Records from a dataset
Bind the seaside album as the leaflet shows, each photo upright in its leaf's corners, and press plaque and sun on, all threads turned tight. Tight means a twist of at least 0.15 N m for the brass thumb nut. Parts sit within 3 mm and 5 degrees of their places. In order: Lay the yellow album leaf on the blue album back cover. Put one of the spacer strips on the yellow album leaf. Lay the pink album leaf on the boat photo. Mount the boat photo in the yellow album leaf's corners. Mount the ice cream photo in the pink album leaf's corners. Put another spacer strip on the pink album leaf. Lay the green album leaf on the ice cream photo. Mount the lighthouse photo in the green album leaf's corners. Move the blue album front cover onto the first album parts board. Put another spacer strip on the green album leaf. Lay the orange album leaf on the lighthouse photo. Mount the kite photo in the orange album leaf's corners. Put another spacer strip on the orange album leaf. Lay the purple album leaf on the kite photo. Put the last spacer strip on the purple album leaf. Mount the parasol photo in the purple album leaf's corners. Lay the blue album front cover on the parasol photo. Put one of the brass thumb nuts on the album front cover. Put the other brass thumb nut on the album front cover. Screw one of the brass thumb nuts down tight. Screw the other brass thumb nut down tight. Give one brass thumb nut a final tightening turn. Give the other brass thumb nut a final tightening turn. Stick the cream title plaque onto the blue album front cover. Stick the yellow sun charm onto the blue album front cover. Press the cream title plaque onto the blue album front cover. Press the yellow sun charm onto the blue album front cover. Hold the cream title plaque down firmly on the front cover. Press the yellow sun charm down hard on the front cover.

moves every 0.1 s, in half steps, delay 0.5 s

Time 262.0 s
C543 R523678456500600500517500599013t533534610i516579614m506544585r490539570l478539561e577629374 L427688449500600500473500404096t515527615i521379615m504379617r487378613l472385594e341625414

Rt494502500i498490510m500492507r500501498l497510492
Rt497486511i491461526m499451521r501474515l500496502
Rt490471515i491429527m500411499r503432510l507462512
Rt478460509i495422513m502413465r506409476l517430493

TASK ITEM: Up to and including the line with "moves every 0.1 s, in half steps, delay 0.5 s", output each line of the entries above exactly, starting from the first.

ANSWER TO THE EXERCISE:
Bind the seaside album as the leaflet shows, each photo upright in its leaf's corners, and press plaque and sun on, all threads turned tight. Tight means a twist of at least 0.15 N m for the brass thumb nut. Parts sit within 3 mm and 5 degrees of their places. In order: Lay the yellow album leaf on the blue album back cover. Put one of the spacer strips on the yellow album leaf. Lay the pink album leaf on the boat photo. Mount the boat photo in the yellow album leaf's corners. Mount the ice cream photo in the pink album leaf's corners. Put another spacer strip on the pink album leaf. Lay the green album leaf on the ice cream photo. Mount the lighthouse photo in the green album leaf's corners. Move the blue album front cover onto the first album parts board. Put another spacer strip on the green album leaf. Lay the orange album leaf on the lighthouse photo. Mount the kite photo in the orange album leaf's corners. Put another spacer strip on the orange album leaf. Lay the purple album leaf on the kite photo. Put the last spacer strip on the purple album leaf. Mount the parasol photo in the purple album leaf's corners. Lay the blue album front cover on the parasol photo. Put one of the brass thumb nuts on the album front cover. Put the other brass thumb nut on the album front cover. Screw one of the brass thumb nuts down tight. Screw the other brass thumb nut down tight. Give one brass thumb nut a final tightening turn. Give the other brass thumb nut a final tightening turn. Stick the cream title plaque onto the blue album front cover. Stick the yellow sun charm onto the blue album front cover. Press the cream title plaque onto the blue album front cover. Press the yellow sun charm onto the blue album front cover. Hold the cream title plaque down firmly on the front cover. Press the yellow sun charm down hard on the front cover.

moves every 0.1 s, in half steps, delay 0.5 s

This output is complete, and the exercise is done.